– Ты еще здесь?!

Тимофей попятился назад. Он чувствовал себя ничуть не лучше застигнутых врасплох любовников. Но и уйти без оружия он тоже не мог.

– Где ружье?

– Тимми! – взревел Хитер. – Почем я знаю, где твое ружье?!

Его лицо покрылось красными пятнами от гнева, но тут подала голос Наташа:

– Ты на нем стоишь.

Тимофей не сразу понял, к кому она обращается, но, как только опустил глаза вниз, сразу увидел лежащее у его ног ружье.

– Извините, – пробормотал он и, подхватив с пола ружье, выскользнул из палатки, откуда по-прежнему неслись возмущенные возгласы Хитера.

Слушать их у Тимофея не было никакого желания, и он поспешил вернуться к потухшему костру. В голове шумело, и даже руки тряслись от обиды и горечи. Причем не столько из-за поступка Хитера, так наплевательски относящегося к его чувствам, и не из-за Наташи, отдавшей предпочтение его старшему брату, сколько из-за собственной бессмысленной, идиотской (по-другому и не скажешь) выходки. Прежде чем врываться в Наташину палатку, надо было понять, что там происходит. А он вместо этого выставил себя перед ней и Хитером ревнивым идиотом.

Чтобы как-то отвлечься от одолевающих его мрачных мыслей, Тимофей принялся заново разводить костер. Спички ломались одна за другой, а те, которые все-таки загорались, тут же задувал гуляющий над рекой ветер.
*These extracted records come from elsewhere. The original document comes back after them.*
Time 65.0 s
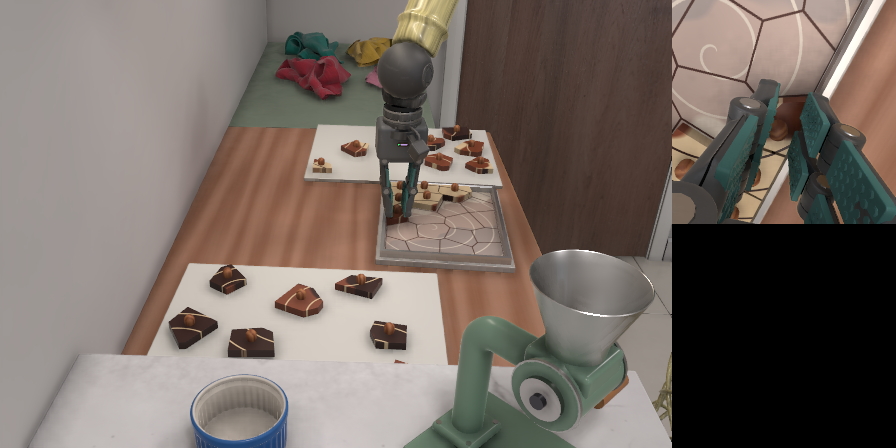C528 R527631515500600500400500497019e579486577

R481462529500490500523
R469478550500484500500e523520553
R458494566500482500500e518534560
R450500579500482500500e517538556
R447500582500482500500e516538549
Но в конце концов Тимофею все-таки удалось поджечь березовую кору, от которой, в свою очередь, загорелись мелкие щепки, а от них уже и настоящие поленья.
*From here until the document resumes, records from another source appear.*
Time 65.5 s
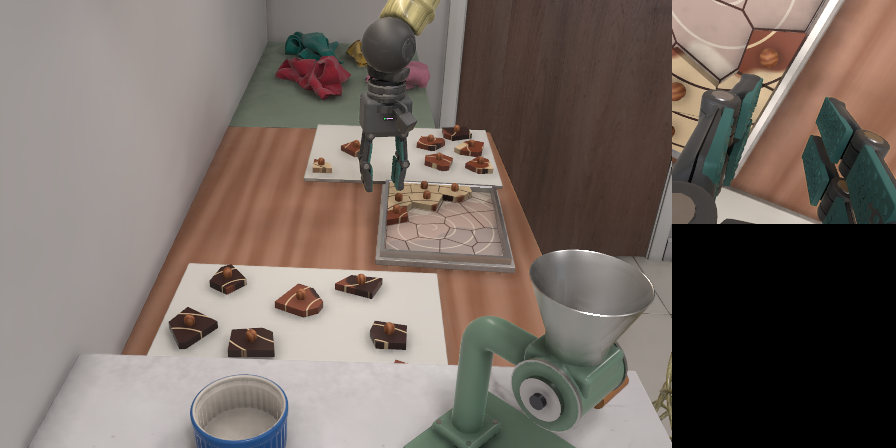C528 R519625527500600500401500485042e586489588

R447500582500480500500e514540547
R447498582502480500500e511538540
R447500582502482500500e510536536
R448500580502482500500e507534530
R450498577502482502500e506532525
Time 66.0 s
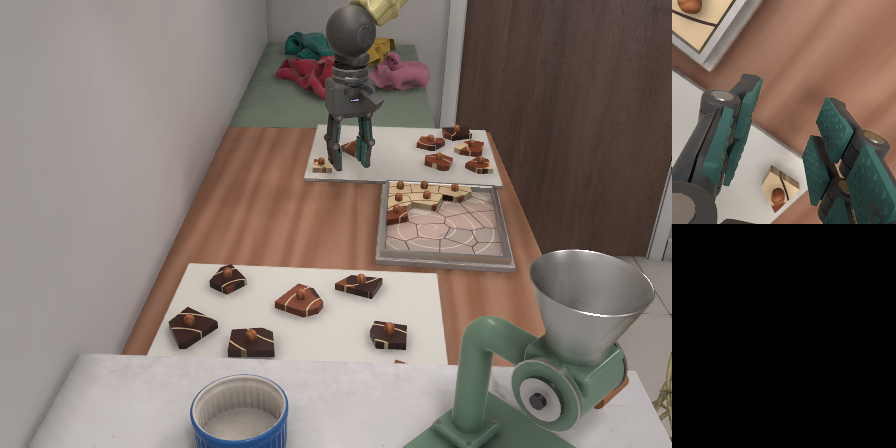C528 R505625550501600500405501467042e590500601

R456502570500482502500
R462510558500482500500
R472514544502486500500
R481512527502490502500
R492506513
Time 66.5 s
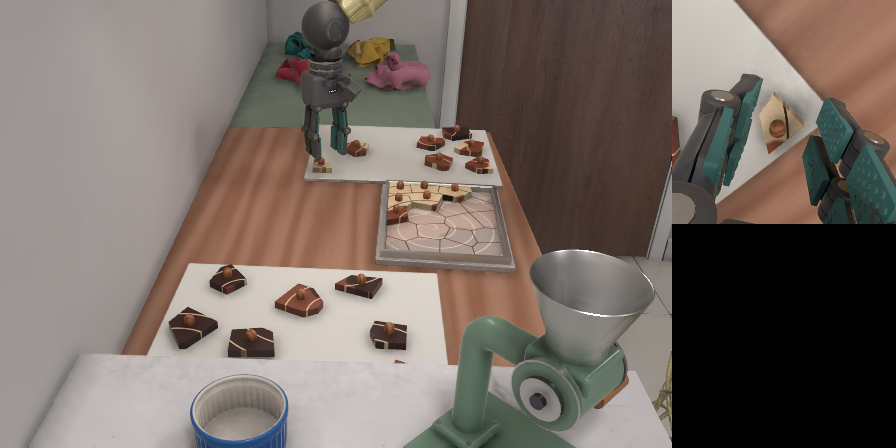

Но как только костер весело запылал, на Тимофея с новой силой навалилась тоска. Еще никогда он так остро не переживал свое одиночество. Один, совсем один. Прогнав его, ни Хитер, ни Наташа даже не выглянули из палатки. Какое им дело до него? Наверное, продолжают трахаться да еще смеются над ним. А он… он в это время охраняет их спокойствие. Все равно, что свечку держать. Что ж, это действительно смешно. Можно просто лопнуть от смеха!
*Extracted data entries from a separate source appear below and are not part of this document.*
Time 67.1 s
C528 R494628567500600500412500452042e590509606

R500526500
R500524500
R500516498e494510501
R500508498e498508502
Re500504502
Тимофей встал, несколько раз обошел вокруг костра, гадая, чем еще можно себя занять. Так ничего и не придумав, он уже собирался вернуться на место, когда его взгляд случайно упал на оставшиеся после ужина пустые водочные бутылки. Раньше он никогда не прибегал к такому способу борьбы с депрессией, да и серьезных поводов не было, но сейчас решительно направился к рюкзаку, куда Хитер сложил взятую в дорогу водку. Наташа куда-то убрала все кружки. Но когда отсутствие посуды останавливало тех, кто стремился утопить свою тоску в сорокаградусной жидкости? Тимофей одним движением свернул винтовую пробку и, запрокинув бутылку над головой, сделал большой глоток…

Остаток ночи он провел словно в тумане. Туман рассеялся лишь под утро, когда из «мужской» палатки выбрался Стрельцов и принялся бродить по лагерю. В конце концов он подошел к сидящему у костра Тимофею (костер, оказывается, снова потух, а он этого и не заметил) и хрипло спросил:

– Выпить ничего не осталось?

Тимофей поднял валявшуюся под ногами бутылку, на дне которой осталось примерно на четверть стакана водки, удивленно посмотрел на нее и протянул Стрельцову. Тот залпом выпил остатки, утер рот тыльной стороной ладони и довольно крякнул:

– А-а, хорошо!

Ему можно было только позавидовать. Потому что про себя Тимофей сказать такое не мог. Болела голова, во рту пересохло, к тому же нестерпимо хотелось пить. Он заглянул в котелок, где Наташа заваривала чай, но там осталась лишь сухая чайная заварка, и ни капли жидкости.

– Схожу за водой, – сказал Тимофей и сам удивился, как хрипло звучит его голос. Но Стрельцову, похоже, не было до него никакого дела. И то хорошо.